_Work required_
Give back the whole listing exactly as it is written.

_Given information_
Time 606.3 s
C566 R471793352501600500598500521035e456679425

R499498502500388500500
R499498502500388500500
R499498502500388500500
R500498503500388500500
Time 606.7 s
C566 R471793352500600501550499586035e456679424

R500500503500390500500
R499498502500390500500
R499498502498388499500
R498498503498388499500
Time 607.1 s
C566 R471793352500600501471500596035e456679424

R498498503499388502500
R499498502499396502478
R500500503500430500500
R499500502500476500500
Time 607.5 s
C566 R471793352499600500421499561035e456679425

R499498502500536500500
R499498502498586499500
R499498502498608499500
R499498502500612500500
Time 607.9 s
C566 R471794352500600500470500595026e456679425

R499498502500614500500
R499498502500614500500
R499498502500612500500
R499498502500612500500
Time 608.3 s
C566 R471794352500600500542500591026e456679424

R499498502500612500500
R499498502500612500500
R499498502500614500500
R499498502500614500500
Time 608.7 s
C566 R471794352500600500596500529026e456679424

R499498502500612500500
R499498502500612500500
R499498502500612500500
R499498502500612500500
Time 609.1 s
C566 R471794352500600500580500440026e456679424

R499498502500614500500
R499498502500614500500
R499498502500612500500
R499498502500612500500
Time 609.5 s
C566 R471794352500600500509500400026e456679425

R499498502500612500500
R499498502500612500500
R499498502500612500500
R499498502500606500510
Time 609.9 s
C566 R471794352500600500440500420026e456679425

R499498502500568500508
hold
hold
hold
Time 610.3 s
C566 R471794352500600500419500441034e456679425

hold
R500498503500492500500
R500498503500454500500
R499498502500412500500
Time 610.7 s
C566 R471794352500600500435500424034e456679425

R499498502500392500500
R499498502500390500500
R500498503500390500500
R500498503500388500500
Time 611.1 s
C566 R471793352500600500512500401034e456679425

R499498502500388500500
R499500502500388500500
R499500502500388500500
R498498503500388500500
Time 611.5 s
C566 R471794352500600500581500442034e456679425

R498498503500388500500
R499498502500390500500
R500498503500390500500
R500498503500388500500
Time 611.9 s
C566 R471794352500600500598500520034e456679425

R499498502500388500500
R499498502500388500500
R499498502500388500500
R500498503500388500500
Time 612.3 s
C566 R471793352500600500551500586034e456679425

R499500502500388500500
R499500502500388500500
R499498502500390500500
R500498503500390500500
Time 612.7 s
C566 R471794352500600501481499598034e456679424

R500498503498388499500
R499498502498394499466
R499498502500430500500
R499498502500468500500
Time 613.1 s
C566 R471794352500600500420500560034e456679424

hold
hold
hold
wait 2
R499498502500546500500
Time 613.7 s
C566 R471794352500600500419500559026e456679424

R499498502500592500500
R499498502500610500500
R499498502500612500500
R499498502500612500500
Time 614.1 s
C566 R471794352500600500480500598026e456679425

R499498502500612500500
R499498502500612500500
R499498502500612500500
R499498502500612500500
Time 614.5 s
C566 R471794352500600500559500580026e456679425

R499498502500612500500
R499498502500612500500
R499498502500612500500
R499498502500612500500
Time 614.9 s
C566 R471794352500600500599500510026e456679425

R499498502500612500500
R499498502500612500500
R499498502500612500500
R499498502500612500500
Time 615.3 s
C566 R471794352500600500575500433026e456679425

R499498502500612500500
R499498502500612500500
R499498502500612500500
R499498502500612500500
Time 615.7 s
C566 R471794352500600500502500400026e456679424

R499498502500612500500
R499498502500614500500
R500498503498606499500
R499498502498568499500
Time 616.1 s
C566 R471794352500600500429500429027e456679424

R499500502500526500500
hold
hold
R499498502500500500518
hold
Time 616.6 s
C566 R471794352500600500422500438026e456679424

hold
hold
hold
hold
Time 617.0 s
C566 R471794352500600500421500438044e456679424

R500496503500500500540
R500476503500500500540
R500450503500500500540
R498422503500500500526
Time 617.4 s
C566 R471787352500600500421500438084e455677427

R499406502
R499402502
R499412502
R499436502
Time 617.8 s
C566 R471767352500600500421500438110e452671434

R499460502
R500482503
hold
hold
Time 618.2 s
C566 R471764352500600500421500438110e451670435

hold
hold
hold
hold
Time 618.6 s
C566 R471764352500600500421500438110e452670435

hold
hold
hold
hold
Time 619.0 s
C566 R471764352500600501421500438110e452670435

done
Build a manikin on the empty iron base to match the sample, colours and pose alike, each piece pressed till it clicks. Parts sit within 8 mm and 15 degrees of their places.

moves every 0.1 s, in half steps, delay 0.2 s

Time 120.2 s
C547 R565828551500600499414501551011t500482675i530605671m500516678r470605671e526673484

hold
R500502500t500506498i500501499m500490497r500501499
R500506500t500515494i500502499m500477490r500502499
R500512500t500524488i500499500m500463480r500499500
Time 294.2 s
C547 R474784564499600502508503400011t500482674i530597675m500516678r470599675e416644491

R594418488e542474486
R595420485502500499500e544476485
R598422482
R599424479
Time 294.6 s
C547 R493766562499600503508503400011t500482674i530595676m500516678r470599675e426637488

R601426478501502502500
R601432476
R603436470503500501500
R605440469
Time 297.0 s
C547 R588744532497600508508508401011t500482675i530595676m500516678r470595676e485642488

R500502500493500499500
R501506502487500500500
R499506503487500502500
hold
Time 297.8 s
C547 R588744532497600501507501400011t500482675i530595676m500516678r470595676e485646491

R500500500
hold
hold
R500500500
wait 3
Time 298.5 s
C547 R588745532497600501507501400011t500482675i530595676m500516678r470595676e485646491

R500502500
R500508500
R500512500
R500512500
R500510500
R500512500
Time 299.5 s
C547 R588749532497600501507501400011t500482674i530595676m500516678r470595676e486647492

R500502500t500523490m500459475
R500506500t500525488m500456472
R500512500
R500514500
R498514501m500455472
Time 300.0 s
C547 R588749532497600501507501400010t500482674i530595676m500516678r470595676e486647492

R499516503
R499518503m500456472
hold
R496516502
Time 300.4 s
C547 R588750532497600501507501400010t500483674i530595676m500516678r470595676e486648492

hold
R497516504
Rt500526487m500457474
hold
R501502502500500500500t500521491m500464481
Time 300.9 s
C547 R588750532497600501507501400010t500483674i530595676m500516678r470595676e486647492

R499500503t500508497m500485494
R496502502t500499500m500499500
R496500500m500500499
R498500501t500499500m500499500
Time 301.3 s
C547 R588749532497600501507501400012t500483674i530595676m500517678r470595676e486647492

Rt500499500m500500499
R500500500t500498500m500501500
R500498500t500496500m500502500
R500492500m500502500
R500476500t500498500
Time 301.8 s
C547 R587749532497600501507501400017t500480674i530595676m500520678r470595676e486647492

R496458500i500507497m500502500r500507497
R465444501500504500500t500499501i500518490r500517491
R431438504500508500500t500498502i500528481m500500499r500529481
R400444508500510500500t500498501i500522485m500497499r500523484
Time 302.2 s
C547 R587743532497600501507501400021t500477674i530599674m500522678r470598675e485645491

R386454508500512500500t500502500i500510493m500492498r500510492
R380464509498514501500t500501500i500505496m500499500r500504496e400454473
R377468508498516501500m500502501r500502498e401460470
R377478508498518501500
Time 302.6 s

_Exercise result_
Time 606.3 s
C566 R471793352501600500598500521035e456679425

R499498502500388500500
R499498502500388500500
R499498502500388500500
R500498503500388500500
Time 606.7 s
C566 R471793352500600501550499586035e456679424

R500500503500390500500
R499498502500390500500
R499498502498388499500
R498498503498388499500
Time 607.1 s
C566 R471793352500600501471500596035e456679424

R498498503499388502500
R499498502499396502478
R500500503500430500500
R499500502500476500500
Time 607.5 s
C566 R471793352499600500421499561035e456679425

R499498502500536500500
R499498502498586499500
R499498502498608499500
R499498502500612500500
Time 607.9 s
C566 R471794352500600500470500595026e456679425

R499498502500614500500
R499498502500614500500
R499498502500612500500
R499498502500612500500
Time 608.3 s
C566 R471794352500600500542500591026e456679424

R499498502500612500500
R499498502500612500500
R499498502500614500500
R499498502500614500500
Time 608.7 s
C566 R471794352500600500596500529026e456679424

R499498502500612500500
R499498502500612500500
R499498502500612500500
R499498502500612500500
Time 609.1 s
C566 R471794352500600500580500440026e456679424

R499498502500614500500
R499498502500614500500
R499498502500612500500
R499498502500612500500
Time 609.5 s
C566 R471794352500600500509500400026e456679425

R499498502500612500500
R499498502500612500500
R499498502500612500500
R499498502500606500510
Time 609.9 s
C566 R471794352500600500440500420026e456679425

R499498502500568500508
hold
hold
hold
Time 610.3 s
C566 R471794352500600500419500441034e456679425

hold
R500498503500492500500
R500498503500454500500
R499498502500412500500
Time 610.7 s
C566 R471794352500600500435500424034e456679425

R499498502500392500500
R499498502500390500500
R500498503500390500500
R500498503500388500500
Time 611.1 s
C566 R471793352500600500512500401034e456679425

R499498502500388500500
R499500502500388500500
R499500502500388500500
R498498503500388500500
Time 611.5 s
C566 R471794352500600500581500442034e456679425

R498498503500388500500
R499498502500390500500
R500498503500390500500
R500498503500388500500
Time 611.9 s
C566 R471794352500600500598500520034e456679425

R499498502500388500500
R499498502500388500500
R499498502500388500500
R500498503500388500500
Time 612.3 s
C566 R471793352500600500551500586034e456679425

R499500502500388500500
R499500502500388500500
R499498502500390500500
R500498503500390500500
Time 612.7 s
C566 R471794352500600501481499598034e456679424

R500498503498388499500
R499498502498394499466
R499498502500430500500
R499498502500468500500
Time 613.1 s
C566 R471794352500600500420500560034e456679424

hold
hold
hold
wait 2
R499498502500546500500
Time 613.7 s
C566 R471794352500600500419500559026e456679424

R499498502500592500500
R499498502500610500500
R499498502500612500500
R499498502500612500500
Time 614.1 s
C566 R471794352500600500480500598026e456679425

R499498502500612500500
R499498502500612500500
R499498502500612500500
R499498502500612500500
Time 614.5 s
C566 R471794352500600500559500580026e456679425

R499498502500612500500
R499498502500612500500
R499498502500612500500
R499498502500612500500
Time 614.9 s
C566 R471794352500600500599500510026e456679425

R499498502500612500500
R499498502500612500500
R499498502500612500500
R499498502500612500500
Time 615.3 s
C566 R471794352500600500575500433026e456679425

R499498502500612500500
R499498502500612500500
R499498502500612500500
R499498502500612500500
Time 615.7 s
C566 R471794352500600500502500400026e456679424

R499498502500612500500
R499498502500614500500
R500498503498606499500
R499498502498568499500
Time 616.1 s
C566 R471794352500600500429500429027e456679424

R499500502500526500500
hold
hold
R499498502500500500518
hold
Time 616.6 s
C566 R471794352500600500422500438026e456679424

hold
hold
hold
hold
Time 617.0 s
C566 R471794352500600500421500438044e456679424

R500496503500500500540
R500476503500500500540
R500450503500500500540
R498422503500500500526
Time 617.4 s
C566 R471787352500600500421500438084e455677427

R499406502
R499402502
R499412502
R499436502
Time 617.8 s
C566 R471767352500600500421500438110e452671434

R499460502
R500482503
hold
hold
Time 618.2 s
C566 R471764352500600500421500438110e451670435

hold
hold
hold
hold
Time 618.6 s
C566 R471764352500600500421500438110e452670435

hold
hold
hold
hold
Time 619.0 s
C566 R471764352500600501421500438110e452670435

done
Build a manikin on the empty iron base to match the sample, colours and pose alike, each piece pressed till it clicks. Parts sit within 8 mm and 15 degrees of their places.

moves every 0.1 s, in half steps, delay 0.2 s

Time 120.2 s
C547 R565828551500600499414501551011t500482675i530605671m500516678r470605671e526673484

hold
R500502500t500506498i500501499m500490497r500501499
R500506500t500515494i500502499m500477490r500502499
R500512500t500524488i500499500m500463480r500499500
Time 294.2 s
C547 R474784564499600502508503400011t500482674i530597675m500516678r470599675e416644491

R594418488e542474486
R595420485502500499500e544476485
R598422482
R599424479
Time 294.6 s
C547 R493766562499600503508503400011t500482674i530595676m500516678r470599675e426637488

R601426478501502502500
R601432476
R603436470503500501500
R605440469
Time 297.0 s
C547 R588744532497600508508508401011t500482675i530595676m500516678r470595676e485642488

R500502500493500499500
R501506502487500500500
R499506503487500502500
hold
Time 297.8 s
C547 R588744532497600501507501400011t500482675i530595676m500516678r470595676e485646491

R500500500
hold
hold
R500500500
wait 3
Time 298.5 s
C547 R588745532497600501507501400011t500482675i530595676m500516678r470595676e485646491

R500502500
R500508500
R500512500
R500512500
R500510500
R500512500
Time 299.5 s
C547 R588749532497600501507501400011t500482674i530595676m500516678r470595676e486647492

R500502500t500523490m500459475
R500506500t500525488m500456472
R500512500
R500514500
R498514501m500455472
Time 300.0 s
C547 R588749532497600501507501400010t500482674i530595676m500516678r470595676e486647492

R499516503
R499518503m500456472
hold
R496516502
Time 300.4 s
C547 R588750532497600501507501400010t500483674i530595676m500516678r470595676e486648492

hold
R497516504
Rt500526487m500457474
hold
R501502502500500500500t500521491m500464481
Time 300.9 s
C547 R588750532497600501507501400010t500483674i530595676m500516678r470595676e486647492

R499500503t500508497m500485494
R496502502t500499500m500499500
R496500500m500500499
R498500501t500499500m500499500
Time 301.3 s
C547 R588749532497600501507501400012t500483674i530595676m500517678r470595676e486647492

Rt500499500m500500499
R500500500t500498500m500501500
R500498500t500496500m500502500
R500492500m500502500
R500476500t500498500
Time 301.8 s
C547 R587749532497600501507501400017t500480674i530595676m500520678r470595676e486647492

R496458500i500507497m500502500r500507497
R465444501500504500500t500499501i500518490r500517491
R431438504500508500500t500498502i500528481m500500499r500529481
R400444508500510500500t500498501i500522485m500497499r500523484
Time 302.2 s
C547 R587743532497600501507501400021t500477674i530599674m500522678r470598675e485645491

R386454508500512500500t500502500i500510493m500492498r500510492
R380464509498514501500t500501500i500505496m500499500r500504496e400454473
R377468508498516501500m500502501r500502498e401460470
R377478508498518501500
Time 302.6 s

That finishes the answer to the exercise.